As expected, there was considerable loss to follow-up, not least because of death. But those lost were similar to those who could be re-contacted. After a median follow-up of 4.5 years, the mean score of 127 among 104 people with schizophrenia showed no change. But this did not mean that no px had changed. While 59% showed essentially the same score at follow-up, 21% had experienced a decline in cognition – defined as a fall of 0.5 SD per year – and 19% had shown improvement -- defined as an increase in score of 0.5 SD per year. So the cognition the situation is actually quite dynamic.
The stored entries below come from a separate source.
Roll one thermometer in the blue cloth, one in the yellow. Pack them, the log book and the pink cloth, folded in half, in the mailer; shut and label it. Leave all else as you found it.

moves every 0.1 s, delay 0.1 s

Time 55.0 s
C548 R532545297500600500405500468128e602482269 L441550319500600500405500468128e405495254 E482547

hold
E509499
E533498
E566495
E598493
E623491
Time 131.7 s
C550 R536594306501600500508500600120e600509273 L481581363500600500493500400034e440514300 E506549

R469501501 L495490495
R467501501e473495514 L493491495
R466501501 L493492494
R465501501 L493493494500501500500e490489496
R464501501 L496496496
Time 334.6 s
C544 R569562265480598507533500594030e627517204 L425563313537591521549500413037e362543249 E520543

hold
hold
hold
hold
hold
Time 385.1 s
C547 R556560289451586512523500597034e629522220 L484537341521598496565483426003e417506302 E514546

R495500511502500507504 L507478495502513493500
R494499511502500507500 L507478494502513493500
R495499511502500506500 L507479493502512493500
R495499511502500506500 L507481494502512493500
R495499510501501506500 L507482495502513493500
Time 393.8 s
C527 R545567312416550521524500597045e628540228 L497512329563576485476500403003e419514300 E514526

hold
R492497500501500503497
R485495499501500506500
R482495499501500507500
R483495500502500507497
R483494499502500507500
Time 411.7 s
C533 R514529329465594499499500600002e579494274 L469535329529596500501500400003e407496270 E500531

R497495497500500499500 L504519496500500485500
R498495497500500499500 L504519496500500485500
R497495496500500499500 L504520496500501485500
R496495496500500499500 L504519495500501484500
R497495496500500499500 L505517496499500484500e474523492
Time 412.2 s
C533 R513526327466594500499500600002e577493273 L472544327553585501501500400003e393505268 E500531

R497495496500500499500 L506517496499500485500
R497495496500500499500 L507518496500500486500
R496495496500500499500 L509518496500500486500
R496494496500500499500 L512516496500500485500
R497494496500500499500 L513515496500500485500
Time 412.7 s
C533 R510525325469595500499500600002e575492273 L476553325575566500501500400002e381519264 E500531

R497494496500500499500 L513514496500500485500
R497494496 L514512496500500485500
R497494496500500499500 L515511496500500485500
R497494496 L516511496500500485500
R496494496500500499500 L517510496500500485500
On multivariate analysis, those whose cognition scores improved had had poorer scores at baseline. So there may be some regression to the mean. Though pxs living independently had better cognition at baseline, those living in supported housing were less likely to show decline over the period of follow-up, perhaps because of greater access to services.
Although an estimated 8% of the human genome is of retroviral origin, acquired during millions of years of primate evolution, most of it is now junk. It has been inactivated by mutation or epigenetic processes such as methylation. But what if some of it is capable of re-activation, perhaps by infections during embryonic development?
Though he repeatedly acknowledged that the idea is highly speculative, Awais Aftab (Case Western Reserve University, Cleveland, Ohio, USA) presented the argument that Human Endogenous Retroviruses (HERVS), particularly the HERV-W family, may play a malign role in the causation of schizophrenia.
There is evidence that HERV-W nucleotide sequences are more common in those affected with schizophrenia than in controls. The HERV-W envelope protein seems to activate production of inflammatory cytokines, which might contribute to the inflammation story in schizophrenia. And infections linked to schizophrenia can activate HERV-W elements, perhaps through demethylation of relevant genes.
In combination with genetic predisposition and environmental factors, archaeological remnants of millennia-old viral RNA could set the developing brain on the path towards schizophrenia and so provide a missing link in causation, at least in some patients. It is a suggestion worth considering.